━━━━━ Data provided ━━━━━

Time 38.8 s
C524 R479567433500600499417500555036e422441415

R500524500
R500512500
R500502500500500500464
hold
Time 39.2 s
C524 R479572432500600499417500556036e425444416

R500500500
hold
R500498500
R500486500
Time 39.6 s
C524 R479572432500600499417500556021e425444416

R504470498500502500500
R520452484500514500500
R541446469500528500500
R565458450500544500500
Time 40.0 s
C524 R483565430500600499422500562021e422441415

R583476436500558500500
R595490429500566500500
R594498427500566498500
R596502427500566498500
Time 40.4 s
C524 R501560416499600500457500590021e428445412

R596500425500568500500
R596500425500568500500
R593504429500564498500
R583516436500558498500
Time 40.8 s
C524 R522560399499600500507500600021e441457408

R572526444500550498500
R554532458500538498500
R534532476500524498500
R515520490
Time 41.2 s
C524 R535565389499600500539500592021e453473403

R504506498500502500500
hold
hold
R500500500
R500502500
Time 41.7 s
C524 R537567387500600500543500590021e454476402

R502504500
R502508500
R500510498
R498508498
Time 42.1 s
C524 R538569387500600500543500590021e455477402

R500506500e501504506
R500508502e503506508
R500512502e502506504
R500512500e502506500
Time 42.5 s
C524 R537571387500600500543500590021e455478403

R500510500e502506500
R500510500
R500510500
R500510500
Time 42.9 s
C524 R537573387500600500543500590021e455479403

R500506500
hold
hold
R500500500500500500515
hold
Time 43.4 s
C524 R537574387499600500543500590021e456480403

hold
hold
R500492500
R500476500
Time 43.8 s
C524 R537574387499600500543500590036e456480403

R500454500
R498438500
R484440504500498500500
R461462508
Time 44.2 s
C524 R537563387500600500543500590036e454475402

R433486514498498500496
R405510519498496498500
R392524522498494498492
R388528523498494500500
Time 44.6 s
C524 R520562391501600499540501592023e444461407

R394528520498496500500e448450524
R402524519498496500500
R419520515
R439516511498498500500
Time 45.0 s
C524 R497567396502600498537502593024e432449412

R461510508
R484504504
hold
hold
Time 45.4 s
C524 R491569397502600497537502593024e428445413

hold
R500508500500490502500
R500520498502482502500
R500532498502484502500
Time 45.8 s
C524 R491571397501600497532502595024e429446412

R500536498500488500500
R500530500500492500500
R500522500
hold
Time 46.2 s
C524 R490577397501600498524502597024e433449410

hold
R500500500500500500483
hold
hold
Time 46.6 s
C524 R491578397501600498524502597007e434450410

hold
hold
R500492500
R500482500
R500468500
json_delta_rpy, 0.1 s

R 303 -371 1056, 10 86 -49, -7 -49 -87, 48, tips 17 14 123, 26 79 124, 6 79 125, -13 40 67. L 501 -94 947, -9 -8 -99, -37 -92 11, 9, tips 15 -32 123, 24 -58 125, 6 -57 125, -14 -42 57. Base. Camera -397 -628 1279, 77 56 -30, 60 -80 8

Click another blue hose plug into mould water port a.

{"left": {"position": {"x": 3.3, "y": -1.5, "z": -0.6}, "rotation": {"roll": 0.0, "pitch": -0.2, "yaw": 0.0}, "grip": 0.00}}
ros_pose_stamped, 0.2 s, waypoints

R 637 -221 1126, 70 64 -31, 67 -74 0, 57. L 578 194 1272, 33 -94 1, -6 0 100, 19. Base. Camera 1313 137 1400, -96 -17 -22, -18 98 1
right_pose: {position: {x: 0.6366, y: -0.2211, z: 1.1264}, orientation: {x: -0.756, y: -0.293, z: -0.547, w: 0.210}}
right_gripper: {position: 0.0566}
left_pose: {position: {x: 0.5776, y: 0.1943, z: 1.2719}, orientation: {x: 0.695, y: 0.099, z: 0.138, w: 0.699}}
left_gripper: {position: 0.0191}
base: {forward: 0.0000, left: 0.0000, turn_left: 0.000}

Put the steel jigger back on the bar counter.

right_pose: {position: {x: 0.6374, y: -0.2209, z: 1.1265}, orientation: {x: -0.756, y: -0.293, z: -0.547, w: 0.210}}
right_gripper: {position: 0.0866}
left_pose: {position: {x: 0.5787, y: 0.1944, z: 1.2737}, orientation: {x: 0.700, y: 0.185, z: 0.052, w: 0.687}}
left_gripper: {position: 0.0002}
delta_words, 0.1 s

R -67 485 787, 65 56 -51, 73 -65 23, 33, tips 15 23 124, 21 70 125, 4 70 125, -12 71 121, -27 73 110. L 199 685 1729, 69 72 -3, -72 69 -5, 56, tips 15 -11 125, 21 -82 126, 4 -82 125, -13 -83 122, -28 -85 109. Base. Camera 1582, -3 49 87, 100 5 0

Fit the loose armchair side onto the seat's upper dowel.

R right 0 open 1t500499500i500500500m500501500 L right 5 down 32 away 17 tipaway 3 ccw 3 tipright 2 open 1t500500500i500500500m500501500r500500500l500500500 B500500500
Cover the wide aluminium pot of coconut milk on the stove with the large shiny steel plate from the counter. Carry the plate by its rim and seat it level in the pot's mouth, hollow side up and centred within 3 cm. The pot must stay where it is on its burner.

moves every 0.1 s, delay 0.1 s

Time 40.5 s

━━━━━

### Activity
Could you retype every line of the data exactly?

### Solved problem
Time 38.8 s
C524 R479567433500600499417500555036e422441415

R500524500
R500512500
R500502500500500500464
hold
Time 39.2 s
C524 R479572432500600499417500556036e425444416

R500500500
hold
R500498500
R500486500
Time 39.6 s
C524 R479572432500600499417500556021e425444416

R504470498500502500500
R520452484500514500500
R541446469500528500500
R565458450500544500500
Time 40.0 s
C524 R483565430500600499422500562021e422441415

R583476436500558500500
R595490429500566500500
R594498427500566498500
R596502427500566498500
Time 40.4 s
C524 R501560416499600500457500590021e428445412

R596500425500568500500
R596500425500568500500
R593504429500564498500
R583516436500558498500
Time 40.8 s
C524 R522560399499600500507500600021e441457408

R572526444500550498500
R554532458500538498500
R534532476500524498500
R515520490
Time 41.2 s
C524 R535565389499600500539500592021e453473403

R504506498500502500500
hold
hold
R500500500
R500502500
Time 41.7 s
C524 R537567387500600500543500590021e454476402

R502504500
R502508500
R500510498
R498508498
Time 42.1 s
C524 R538569387500600500543500590021e455477402

R500506500e501504506
R500508502e503506508
R500512502e502506504
R500512500e502506500
Time 42.5 s
C524 R537571387500600500543500590021e455478403

R500510500e502506500
R500510500
R500510500
R500510500
Time 42.9 s
C524 R537573387500600500543500590021e455479403

R500506500
hold
hold
R500500500500500500515
hold
Time 43.4 s
C524 R537574387499600500543500590021e456480403

hold
hold
R500492500
R500476500
Time 43.8 s
C524 R537574387499600500543500590036e456480403

R500454500
R498438500
R484440504500498500500
R461462508
Time 44.2 s
C524 R537563387500600500543500590036e454475402

R433486514498498500496
R405510519498496498500
R392524522498494498492
R388528523498494500500
Time 44.6 s
C524 R520562391501600499540501592023e444461407

R394528520498496500500e448450524
R402524519498496500500
R419520515
R439516511498498500500
Time 45.0 s
C524 R497567396502600498537502593024e432449412

R461510508
R484504504
hold
hold
Time 45.4 s
C524 R491569397502600497537502593024e428445413

hold
R500508500500490502500
R500520498502482502500
R500532498502484502500
Time 45.8 s
C524 R491571397501600497532502595024e429446412

R500536498500488500500
R500530500500492500500
R500522500
hold
Time 46.2 s
C524 R490577397501600498524502597024e433449410

hold
R500500500500500500483
hold
hold
Time 46.6 s
C524 R491578397501600498524502597007e434450410

hold
hold
R500492500
R500482500
R500468500
json_delta_rpy, 0.1 s

R 303 -371 1056, 10 86 -49, -7 -49 -87, 48, tips 17 14 123, 26 79 124, 6 79 125, -13 40 67. L 501 -94 947, -9 -8 -99, -37 -92 11, 9, tips 15 -32 123, 24 -58 125, 6 -57 125, -14 -42 57. Base. Camera -397 -628 1279, 77 56 -30, 60 -80 8

Click another blue hose plug into mould water port a.

{"left": {"position": {"x": 3.3, "y": -1.5, "z": -0.6}, "rotation": {"roll": 0.0, "pitch": -0.2, "yaw": 0.0}, "grip": 0.00}}
ros_pose_stamped, 0.2 s, waypoints

R 637 -221 1126, 70 64 -31, 67 -74 0, 57. L 578 194 1272, 33 -94 1, -6 0 100, 19. Base. Camera 1313 137 1400, -96 -17 -22, -18 98 1
right_pose: {position: {x: 0.6366, y: -0.2211, z: 1.1264}, orientation: {x: -0.756, y: -0.293, z: -0.547, w: 0.210}}
right_gripper: {position: 0.0566}
left_pose: {position: {x: 0.5776, y: 0.1943, z: 1.2719}, orientation: {x: 0.695, y: 0.099, z: 0.138, w: 0.699}}
left_gripper: {position: 0.0191}
base: {forward: 0.0000, left: 0.0000, turn_left: 0.000}

Put the steel jigger back on the bar counter.

right_pose: {position: {x: 0.6374, y: -0.2209, z: 1.1265}, orientation: {x: -0.756, y: -0.293, z: -0.547, w: 0.210}}
right_gripper: {position: 0.0866}
left_pose: {position: {x: 0.5787, y: 0.1944, z: 1.2737}, orientation: {x: 0.700, y: 0.185, z: 0.052, w: 0.687}}
left_gripper: {position: 0.0002}
delta_words, 0.1 s

R -67 485 787, 65 56 -51, 73 -65 23, 33, tips 15 23 124, 21 70 125, 4 70 125, -12 71 121, -27 73 110. L 199 685 1729, 69 72 -3, -72 69 -5, 56, tips 15 -11 125, 21 -82 126, 4 -82 125, -13 -83 122, -28 -85 109. Base. Camera 1582, -3 49 87, 100 5 0

Fit the loose armchair side onto the seat's upper dowel.

R right 0 open 1t500499500i500500500m500501500 L right 5 down 32 away 17 tipaway 3 ccw 3 tipright 2 open 1t500500500i500500500m500501500r500500500l500500500 B500500500
Cover the wide aluminium pot of coconut milk on the stove with the large shiny steel plate from the counter. Carry the plate by its rim and seat it level in the pot's mouth, hollow side up and centred within 3 cm. The pot must stay where it is on its burner.

moves every 0.1 s, delay 0.1 s

Time 40.5 s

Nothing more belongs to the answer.